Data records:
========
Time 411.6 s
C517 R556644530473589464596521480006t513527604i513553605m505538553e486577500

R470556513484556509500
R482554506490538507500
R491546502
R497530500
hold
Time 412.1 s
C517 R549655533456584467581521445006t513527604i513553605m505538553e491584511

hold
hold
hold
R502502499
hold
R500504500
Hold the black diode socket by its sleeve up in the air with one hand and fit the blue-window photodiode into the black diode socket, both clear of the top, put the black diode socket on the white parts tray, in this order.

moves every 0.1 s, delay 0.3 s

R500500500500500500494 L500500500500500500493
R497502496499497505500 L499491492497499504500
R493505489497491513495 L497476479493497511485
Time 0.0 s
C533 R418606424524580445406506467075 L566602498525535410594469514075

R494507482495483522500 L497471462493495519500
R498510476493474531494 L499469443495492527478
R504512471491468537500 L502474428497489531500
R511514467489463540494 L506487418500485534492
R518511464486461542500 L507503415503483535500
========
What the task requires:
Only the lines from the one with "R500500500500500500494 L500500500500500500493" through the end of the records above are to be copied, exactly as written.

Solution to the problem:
R500500500500500500494 L500500500500500500493
R497502496499497505500 L499491492497499504500
R493505489497491513495 L497476479493497511485
Time 0.0 s
C533 R418606424524580445406506467075 L566602498525535410594469514075

R494507482495483522500 L497471462493495519500
R498510476493474531494 L499469443495492527478
R504512471491468537500 L502474428497489531500
R511514467489463540494 L506487418500485534492
R518511464486461542500 L507503415503483535500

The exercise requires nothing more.